This is merely a statement about the function $Q$: how it is defined is merely a distraction, except insofar as the assumed second order differentiability of $q$ with respect to its second argument ($\theta$) assures the second order differentiability of $Q$.


Finding M-estimators can be tricky. Consider these data provided by @mpiktas:

{1.168042, 0.3998378}, {1.807516, 0.5939584}, {1.384942, 3.6700205}, {1.327734, -3.3390724}, {1.602101, 4.1317608}, {1.604394, -1.9045958}, {1.124633, -3.0865249}, {1.294601, -1.8331763},{1.577610, 1.0865977}, { 1.630979, 0.7869717}

The R procedure to find the M-estimator with $q((x,y),\theta)=(y-c_1x^{c_2})^4$ produced the solution $(c_1, c_2)$ = $(-114.91316, -32.54386)$. The value of the objective function (the average of the $q$'s) at this point equals 62.3542. Here is a plot of the fit:

Fit 1

Here is a plot of the (log) objective function in a neighborhood of this fit:

Objective 1

Something is fishy here: the parameters of the fit are extremely far from the parameters used to simulate the data (near $(0.3, 0.2)$) and we do not seem to be at a minimum: we are in an extremely shallow valley that is sloping towards larger values of both parameters:

Objective 1, 3D view

The negative determinant of the Hessian at this point confirms that this is not a local minimum! Nevertheless, when you look at the z-axis labels, you can see that this function is flat to five-digit precision within the entire region, because it equals a constant 4.1329 (the logarithm of 62.354). This probably led the R function minimizer (with its default tolerances) to conclude it was near a minimum.

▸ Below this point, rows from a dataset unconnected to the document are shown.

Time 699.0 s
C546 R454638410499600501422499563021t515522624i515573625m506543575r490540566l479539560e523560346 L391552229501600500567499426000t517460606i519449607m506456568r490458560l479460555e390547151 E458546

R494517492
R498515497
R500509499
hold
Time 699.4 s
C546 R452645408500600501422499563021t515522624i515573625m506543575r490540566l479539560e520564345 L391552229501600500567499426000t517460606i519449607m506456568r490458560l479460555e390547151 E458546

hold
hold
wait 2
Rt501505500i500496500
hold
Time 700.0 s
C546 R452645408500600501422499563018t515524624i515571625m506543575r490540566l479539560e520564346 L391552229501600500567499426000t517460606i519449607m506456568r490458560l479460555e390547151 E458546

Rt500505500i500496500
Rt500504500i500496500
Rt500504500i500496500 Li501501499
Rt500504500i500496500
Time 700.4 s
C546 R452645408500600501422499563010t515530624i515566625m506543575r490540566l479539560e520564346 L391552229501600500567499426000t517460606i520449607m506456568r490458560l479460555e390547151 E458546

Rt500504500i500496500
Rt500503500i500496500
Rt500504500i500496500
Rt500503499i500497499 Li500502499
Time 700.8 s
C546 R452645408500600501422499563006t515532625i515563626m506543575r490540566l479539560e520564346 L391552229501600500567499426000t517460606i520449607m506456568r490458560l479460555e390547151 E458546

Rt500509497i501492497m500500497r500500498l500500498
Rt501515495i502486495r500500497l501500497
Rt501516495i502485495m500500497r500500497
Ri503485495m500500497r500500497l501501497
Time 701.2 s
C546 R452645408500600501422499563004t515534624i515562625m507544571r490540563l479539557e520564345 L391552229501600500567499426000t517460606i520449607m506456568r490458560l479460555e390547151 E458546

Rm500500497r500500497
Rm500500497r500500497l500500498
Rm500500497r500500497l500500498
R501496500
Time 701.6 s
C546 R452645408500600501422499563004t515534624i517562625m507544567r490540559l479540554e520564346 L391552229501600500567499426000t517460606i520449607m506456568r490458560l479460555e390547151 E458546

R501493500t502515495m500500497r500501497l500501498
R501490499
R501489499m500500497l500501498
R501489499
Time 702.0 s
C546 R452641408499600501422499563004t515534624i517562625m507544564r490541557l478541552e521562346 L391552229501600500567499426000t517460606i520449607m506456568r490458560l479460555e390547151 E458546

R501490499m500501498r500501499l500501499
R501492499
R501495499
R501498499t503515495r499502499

In fact, the solution is far from this point. To be sure of finding it, I employed the computationally expensive but highly effective "Principal Axis" method in Mathematica, using 50-digit precision (base 10) to avoid possible numerical problems. It finds a minimum near $(c_1, c_2) = (0.02506, 7.55973)$ where the objective function has the value 58.292655: about 6% smaller than the "minimum" found by R. This minimum occurs in an extremely flat-looking section, but I can make it look (just barely) like a true minimum, with elliptical contours, by exaggerating the $c_2$ direction in the plot:

Objective 2

The contours range from 58.29266 in the middle all the way up to 58.29284 in the corners(!). Here's the 3D view (again of the log objective):

Objective 2, 3D view

Here the Hessian is positive-definite: its eigenvalues are 55062.02 and 0.430978. Thus this point is a local minimum (and likely a global minimum). Here is the fit it corresponds to:

Fit 2

I think it's better than the other one. The parameter values are certainly more realistic and it's clear we're not going to be able to do much better with this family of curves.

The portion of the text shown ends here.